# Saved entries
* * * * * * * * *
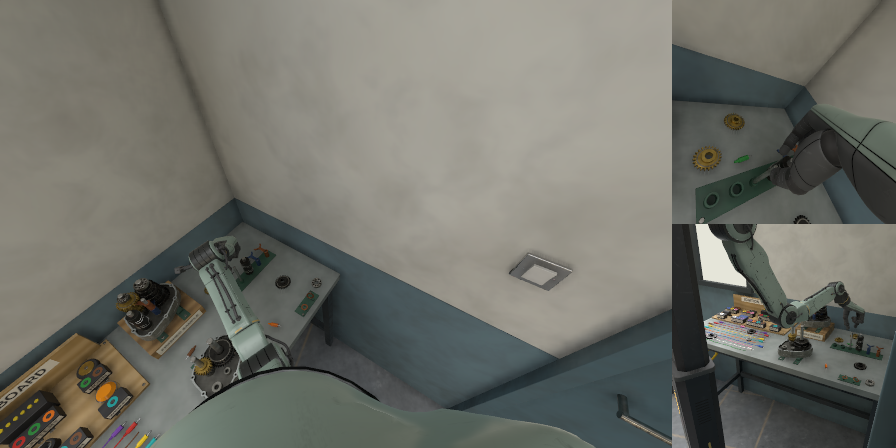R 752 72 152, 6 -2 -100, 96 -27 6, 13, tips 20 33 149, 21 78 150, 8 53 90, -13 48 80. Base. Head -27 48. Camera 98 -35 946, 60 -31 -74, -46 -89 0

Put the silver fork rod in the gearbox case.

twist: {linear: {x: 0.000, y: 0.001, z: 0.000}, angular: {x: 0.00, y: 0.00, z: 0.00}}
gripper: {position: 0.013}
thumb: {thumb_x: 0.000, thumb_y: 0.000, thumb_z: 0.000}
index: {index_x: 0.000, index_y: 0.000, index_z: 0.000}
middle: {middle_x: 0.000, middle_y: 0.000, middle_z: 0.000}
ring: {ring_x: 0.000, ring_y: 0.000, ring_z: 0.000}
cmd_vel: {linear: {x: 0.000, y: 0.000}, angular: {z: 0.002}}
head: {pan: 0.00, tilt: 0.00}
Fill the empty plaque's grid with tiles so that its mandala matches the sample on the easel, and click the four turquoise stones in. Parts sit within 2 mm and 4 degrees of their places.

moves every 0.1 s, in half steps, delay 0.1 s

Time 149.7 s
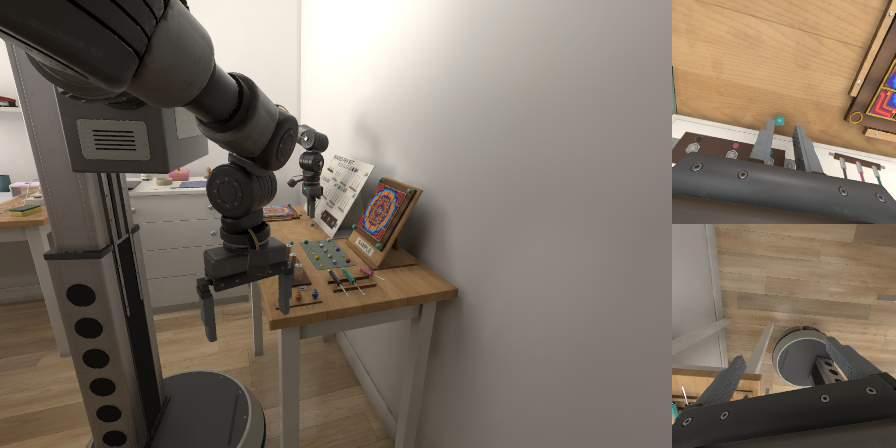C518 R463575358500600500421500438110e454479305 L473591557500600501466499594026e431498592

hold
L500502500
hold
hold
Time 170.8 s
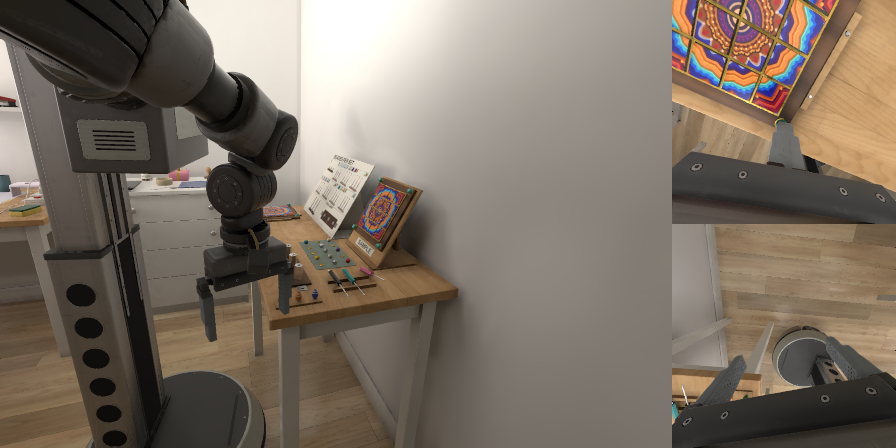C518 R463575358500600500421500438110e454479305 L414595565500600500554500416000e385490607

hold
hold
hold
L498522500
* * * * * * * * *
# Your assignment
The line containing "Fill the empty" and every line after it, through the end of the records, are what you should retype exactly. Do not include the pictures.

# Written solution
Fill the empty plaque's grid with tiles so that its mandala matches the sample on the easel, and click the four turquoise stones in. Parts sit within 2 mm and 4 degrees of their places.

moves every 0.1 s, in half steps, delay 0.1 s

Time 149.7 s
C518 R463575358500600500421500438110e454479305 L473591557500600501466499594026e431498592

hold
L500502500
hold
hold
Time 170.8 s
C518 R463575358500600500421500438110e454479305 L414595565500600500554500416000e385490607

hold
hold
hold
L498522500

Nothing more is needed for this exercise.